Gust dan Angin – Tabel Perbedaan mereka yang mendasar

Perbedaan mendasar

Tiupan

Angin

Kekuatan

30% lebih kuat dari angin

30% lebih lemah dari hembusan

Durasi

Kurang dari 20 detik

Mengalir terus menerus

Disebabkan oleh

Saat angin menghantam rintangan seperti tanah tinggi atau bangunan

Aliran udara dari daerah bertekanan tinggi ke daerah bertekanan rendah

Lokasi geografis

Mengalir sebagian besar di atas tanah dan kadang-kadang di atas air

Mengalir baik di atas tanah maupun air

Faktor yang mempengaruhi

Ketinggian rintangan, dinamika medan, kecepatan angin rata-rata, dll.

Rotasi bumi, pemanasan oleh Matahari, perbedaan tekanan di atmosfer, dll.

Saat mendengarkan prakiraan cuaca, kata hembusan dan angin sering dianggap sama. Namun, tidak banyak dari kita yang tahu bahwa keduanya sebenarnya sangat berbeda dari apa yang dirasakan secara umum.

Hembusan berbeda dengan Angin:

Perbedaan antara hembusan dan angin adalah hembusan sebenarnya 30 kali lebih kuat dari rata-rata angin berkelanjutan. Meskipun hembusan adalah variasi angin, perlu dicatat bahwa hembusan biasanya berlangsung kurang dari 20 detik.

Hembusan terbentuk ketika angin menemui hambatan seperti bangunan atau tanah yang tidak beraturan sedangkan angin terbentuk karena perbedaan tekanan atmosfer yang disebabkan oleh pemanasan permukaan bumi yang tidak merata.

Perbedaan lainnya adalah hembusan tiba-tiba datang sebagai gelombang angin yang kuat sementara angin adalah aliran gas yang stabil dari daerah bertekanan tinggi ke daerah bertekanan rendah. Tidak seperti angin, hembusan angin tidak umum terlihat di atas badan air sedangkan angin bisa ada di mana saja, dan di mana pun ada perbedaan tekanan.

Perbedaan mendasar

Tiupan

Angin

Kekuatan

30% lebih kuat dari angin

30% lebih lemah dari hembusan

Durasi

Kurang dari 20 detik

Mengalir terus menerus

Disebabkan oleh

Saat angin menghantam rintangan seperti tanah tinggi atau bangunan

Aliran udara dari daerah bertekanan tinggi ke daerah bertekanan rendah

Lokasi geografis

Mengalir sebagian besar di atas tanah dan kadang-kadang di atas air

Mengalir baik di atas tanah maupun air

Faktor yang mempengaruhi

Ketinggian rintangan, dinamika medan, kecepatan angin rata-rata, dll.

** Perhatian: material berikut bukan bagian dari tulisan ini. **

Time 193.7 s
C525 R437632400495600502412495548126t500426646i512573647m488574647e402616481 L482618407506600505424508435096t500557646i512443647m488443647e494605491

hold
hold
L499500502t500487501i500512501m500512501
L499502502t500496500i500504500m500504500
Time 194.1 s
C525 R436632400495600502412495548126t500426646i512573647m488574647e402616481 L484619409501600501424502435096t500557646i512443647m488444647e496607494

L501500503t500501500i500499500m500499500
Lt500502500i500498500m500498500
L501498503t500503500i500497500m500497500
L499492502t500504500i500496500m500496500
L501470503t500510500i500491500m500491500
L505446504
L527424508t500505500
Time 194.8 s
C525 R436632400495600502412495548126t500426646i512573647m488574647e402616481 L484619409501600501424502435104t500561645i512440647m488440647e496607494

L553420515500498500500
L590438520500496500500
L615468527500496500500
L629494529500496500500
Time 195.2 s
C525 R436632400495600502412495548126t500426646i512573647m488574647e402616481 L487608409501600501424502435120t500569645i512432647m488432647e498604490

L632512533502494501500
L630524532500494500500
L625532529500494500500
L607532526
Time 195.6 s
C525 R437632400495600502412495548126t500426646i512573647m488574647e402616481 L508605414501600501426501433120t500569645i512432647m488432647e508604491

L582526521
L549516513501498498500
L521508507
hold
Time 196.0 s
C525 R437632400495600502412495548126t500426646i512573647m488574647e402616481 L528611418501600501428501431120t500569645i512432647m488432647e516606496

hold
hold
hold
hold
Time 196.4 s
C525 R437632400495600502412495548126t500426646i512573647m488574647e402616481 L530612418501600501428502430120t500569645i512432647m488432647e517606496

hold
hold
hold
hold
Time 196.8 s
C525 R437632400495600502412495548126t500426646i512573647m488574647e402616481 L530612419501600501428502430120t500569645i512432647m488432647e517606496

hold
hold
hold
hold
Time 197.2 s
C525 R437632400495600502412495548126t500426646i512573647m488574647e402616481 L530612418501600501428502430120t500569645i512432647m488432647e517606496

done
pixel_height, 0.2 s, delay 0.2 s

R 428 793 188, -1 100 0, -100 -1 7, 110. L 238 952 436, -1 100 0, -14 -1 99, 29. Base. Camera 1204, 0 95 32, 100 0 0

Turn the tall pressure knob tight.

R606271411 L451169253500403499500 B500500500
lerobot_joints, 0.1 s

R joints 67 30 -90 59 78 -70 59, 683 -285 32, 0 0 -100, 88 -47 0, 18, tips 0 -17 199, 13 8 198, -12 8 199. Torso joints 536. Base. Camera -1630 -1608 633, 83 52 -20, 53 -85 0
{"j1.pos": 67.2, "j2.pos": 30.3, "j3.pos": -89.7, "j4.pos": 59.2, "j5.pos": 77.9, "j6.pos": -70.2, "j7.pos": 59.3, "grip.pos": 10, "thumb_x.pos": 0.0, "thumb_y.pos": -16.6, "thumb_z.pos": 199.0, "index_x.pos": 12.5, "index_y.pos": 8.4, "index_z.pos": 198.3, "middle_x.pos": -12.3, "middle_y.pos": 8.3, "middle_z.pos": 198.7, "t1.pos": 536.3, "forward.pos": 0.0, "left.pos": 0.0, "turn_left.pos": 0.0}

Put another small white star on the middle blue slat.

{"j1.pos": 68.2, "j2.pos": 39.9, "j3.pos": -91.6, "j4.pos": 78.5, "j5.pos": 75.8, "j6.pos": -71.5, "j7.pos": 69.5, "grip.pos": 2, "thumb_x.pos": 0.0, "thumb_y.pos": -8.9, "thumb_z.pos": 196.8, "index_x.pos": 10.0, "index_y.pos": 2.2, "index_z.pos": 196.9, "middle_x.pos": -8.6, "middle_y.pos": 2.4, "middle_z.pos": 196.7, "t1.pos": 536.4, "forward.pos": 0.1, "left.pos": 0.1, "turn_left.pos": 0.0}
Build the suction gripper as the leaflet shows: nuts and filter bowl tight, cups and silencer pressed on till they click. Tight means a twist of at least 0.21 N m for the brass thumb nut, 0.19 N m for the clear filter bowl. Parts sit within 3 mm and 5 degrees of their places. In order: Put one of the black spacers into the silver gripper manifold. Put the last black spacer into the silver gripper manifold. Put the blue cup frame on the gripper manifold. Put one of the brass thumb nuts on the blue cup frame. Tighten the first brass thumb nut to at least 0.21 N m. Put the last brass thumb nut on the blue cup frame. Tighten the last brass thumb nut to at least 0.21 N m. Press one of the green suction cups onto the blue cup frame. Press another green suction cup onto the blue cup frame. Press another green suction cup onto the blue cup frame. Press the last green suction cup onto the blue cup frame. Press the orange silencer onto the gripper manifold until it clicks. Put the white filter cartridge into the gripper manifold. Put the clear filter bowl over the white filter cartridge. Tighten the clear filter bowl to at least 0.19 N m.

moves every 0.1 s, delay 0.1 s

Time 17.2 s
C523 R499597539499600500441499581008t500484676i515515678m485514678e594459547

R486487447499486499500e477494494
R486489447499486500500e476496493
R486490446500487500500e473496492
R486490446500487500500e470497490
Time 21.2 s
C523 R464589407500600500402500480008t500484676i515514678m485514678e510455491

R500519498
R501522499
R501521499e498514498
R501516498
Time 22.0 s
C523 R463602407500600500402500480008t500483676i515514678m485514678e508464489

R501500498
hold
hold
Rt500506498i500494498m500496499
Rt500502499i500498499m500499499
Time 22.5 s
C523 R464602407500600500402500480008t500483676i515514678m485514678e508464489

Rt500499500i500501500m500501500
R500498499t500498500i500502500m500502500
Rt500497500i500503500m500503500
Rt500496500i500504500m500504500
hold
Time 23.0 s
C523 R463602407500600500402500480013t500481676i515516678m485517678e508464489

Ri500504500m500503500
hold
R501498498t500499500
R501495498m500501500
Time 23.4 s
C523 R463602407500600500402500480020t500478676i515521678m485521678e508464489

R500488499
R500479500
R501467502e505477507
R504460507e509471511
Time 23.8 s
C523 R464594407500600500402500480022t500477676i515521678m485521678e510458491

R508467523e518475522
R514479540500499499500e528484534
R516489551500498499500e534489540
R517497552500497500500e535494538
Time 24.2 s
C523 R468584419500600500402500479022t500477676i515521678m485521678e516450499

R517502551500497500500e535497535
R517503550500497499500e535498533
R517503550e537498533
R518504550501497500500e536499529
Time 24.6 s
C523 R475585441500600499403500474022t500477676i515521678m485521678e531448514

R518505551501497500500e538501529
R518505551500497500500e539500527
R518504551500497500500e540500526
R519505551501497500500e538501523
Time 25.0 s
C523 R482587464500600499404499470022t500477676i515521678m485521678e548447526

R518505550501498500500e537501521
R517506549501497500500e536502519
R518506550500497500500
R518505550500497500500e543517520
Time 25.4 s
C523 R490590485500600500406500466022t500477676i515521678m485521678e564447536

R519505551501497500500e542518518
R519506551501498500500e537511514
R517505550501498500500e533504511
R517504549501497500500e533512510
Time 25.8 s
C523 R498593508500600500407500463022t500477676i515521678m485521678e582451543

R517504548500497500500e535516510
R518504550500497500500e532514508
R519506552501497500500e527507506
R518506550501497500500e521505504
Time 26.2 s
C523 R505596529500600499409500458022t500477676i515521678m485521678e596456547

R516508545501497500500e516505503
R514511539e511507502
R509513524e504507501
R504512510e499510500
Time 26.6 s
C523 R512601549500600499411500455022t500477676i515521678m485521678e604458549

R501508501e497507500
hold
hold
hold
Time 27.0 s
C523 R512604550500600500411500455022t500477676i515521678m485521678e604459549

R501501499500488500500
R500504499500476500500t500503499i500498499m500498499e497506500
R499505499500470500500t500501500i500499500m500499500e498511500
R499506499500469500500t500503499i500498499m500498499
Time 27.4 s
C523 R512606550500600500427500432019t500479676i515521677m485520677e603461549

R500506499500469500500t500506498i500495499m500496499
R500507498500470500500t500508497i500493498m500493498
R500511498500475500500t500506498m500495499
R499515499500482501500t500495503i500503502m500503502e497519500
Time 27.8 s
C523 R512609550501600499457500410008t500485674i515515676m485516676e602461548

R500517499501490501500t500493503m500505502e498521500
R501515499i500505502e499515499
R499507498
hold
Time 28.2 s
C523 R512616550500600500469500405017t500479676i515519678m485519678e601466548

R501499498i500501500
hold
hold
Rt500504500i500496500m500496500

Rotasi bumi, pemanasan oleh Matahari, perbedaan tekanan di atmosfer, dll.

Hembusan angin adalah variasi angin yang terbentuk ketika angin menemui rintangan seperti dataran tinggi atau struktur atau bangunan tinggi. Oleh karena itu hembusan biasanya ditemukan di atas tanah dan tidak begitu banyak di badan air.

Namun, terkadang hembusan juga dapat terjadi di atas air karena perubahan kecepatan angin dan arah angin yang menyebabkan turbulensi dan gesekan di wilayah tersebut. Hembusan terbentuk di atas tanah karena gesekan antara udara dingin yang berat mengendap dan udara panas yang lebih ringan naik.

Hembusan sekitar 30% lebih kuat dan memiliki kecepatan lebih tinggi dari rata-rata angin tetapi sangat ditentukan oleh rata-rata kecepatan angin berkelanjutan. Jadi semakin tinggi kecepatan angin rata-rata semakin kuat hembusan anginnya.

Selain kecepatan angin rata-rata, faktor lain yang mempengaruhi hembusan adalah dinamika medan, topografi lokal, bentuk struktur, dan tekanan atmosfer.

Hembusan didefinisikan sebagai gelombang angin kencang yang tiba-tiba yang biasanya berlangsung kurang dari dua puluh detik dan diikuti dengan jeda. Hembusan dicirikan oleh kecepatan angin puncak yang melintasi 18 mph dan perbedaan minimal 10 mph antara kecepatan angin puncak dan jeda.

Angin tercipta ketika udara mengalir dari daerah bertekanan tinggi ke daerah bertekanan rendah. Kecepatan angin diukur dengan menggunakan alat yang disebut anemometer.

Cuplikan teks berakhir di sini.